Reilingens Hauptamtsleiter Ingo Pelz: Schnell eingewöhnt
Unterm Strich ist Ingo Pelz mit seinem Wechsel ins Reilinger Rathaus sehr zufrieden. Von Waghäusel kommend gab es für ihn keine Anpassungsprobleme, zumal er seinen schwäbischen Migrationshintergrund sprachlich nur leicht andeutet. In Reilingen schätzt er das kollegiale Miteinander und auch wenn er der Chef ist, legt er Wert auf niederschwellige Kontakte –- er ist ansprechbar und hat stets ein Ohr für die Mitarbeiter. Wie es der 37-jährige Diplom-Verwaltungswirt schon an seinen früheren Arbeitsstellen hielt.
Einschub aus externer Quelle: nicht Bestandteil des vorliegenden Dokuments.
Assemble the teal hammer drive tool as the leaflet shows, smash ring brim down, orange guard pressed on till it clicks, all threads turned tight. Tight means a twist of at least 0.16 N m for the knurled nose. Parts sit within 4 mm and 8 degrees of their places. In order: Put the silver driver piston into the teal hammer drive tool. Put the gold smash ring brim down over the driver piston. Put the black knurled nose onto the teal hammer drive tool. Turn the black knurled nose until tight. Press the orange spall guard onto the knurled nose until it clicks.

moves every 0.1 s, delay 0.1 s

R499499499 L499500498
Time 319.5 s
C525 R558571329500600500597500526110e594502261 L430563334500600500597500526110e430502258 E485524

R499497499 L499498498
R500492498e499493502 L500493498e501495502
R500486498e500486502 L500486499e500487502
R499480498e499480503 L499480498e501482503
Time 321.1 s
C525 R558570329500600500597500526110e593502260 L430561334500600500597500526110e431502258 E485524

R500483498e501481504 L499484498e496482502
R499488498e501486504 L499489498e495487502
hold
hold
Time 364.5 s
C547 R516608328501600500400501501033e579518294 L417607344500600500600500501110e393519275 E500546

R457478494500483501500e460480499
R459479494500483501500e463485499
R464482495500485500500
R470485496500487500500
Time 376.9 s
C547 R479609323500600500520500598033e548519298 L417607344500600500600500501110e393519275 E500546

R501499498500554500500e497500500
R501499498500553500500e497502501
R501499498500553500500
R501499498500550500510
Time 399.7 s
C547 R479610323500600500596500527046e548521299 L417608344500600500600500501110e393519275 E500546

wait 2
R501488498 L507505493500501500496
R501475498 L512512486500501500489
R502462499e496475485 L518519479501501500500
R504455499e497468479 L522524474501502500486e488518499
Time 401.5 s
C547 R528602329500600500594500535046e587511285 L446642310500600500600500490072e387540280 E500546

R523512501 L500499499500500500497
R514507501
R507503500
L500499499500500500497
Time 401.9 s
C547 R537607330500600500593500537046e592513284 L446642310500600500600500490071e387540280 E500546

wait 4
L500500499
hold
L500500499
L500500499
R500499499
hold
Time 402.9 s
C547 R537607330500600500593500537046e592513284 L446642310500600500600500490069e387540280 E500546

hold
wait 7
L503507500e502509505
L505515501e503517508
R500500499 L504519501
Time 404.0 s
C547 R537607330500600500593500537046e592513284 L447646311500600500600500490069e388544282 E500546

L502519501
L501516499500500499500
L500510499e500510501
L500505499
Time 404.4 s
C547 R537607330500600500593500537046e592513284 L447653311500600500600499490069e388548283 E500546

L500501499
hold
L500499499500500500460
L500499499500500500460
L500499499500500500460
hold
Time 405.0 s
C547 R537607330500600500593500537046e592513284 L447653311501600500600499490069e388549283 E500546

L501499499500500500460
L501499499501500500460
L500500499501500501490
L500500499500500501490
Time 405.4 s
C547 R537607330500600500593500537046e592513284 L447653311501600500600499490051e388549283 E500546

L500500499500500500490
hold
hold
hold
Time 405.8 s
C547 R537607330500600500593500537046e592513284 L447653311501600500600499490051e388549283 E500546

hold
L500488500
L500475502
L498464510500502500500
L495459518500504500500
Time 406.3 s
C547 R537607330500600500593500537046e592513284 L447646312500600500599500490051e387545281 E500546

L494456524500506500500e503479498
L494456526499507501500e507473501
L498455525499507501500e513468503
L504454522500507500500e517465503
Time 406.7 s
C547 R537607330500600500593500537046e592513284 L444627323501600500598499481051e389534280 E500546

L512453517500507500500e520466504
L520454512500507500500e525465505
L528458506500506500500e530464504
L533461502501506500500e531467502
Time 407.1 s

Dies auch mit der Devise, dass diese sich an ihrem Arbeitsplatz wohlfühlen sollen – Stichwort Fachkräftemangel. Im Sinn hat er dabei neue Angebote wie einen Yoga-Kurs und Ähnliches. „Die Menschen sollen sich wohlfühlen“, ist seine Überzeugung. Was in der Gemeinde sehr gut klappe, schaue man auf das Engagement der Mitarbeiter fürs Gemeinwohl, beispielsweise beim Nachtumzug. Keine Selbstverständlichkeit, weiß Pelz. Selbstverständlich ist es für ihn hingegen, den Einsatz der Rathausmitarbeiter mit einem Helferessen zu goutieren.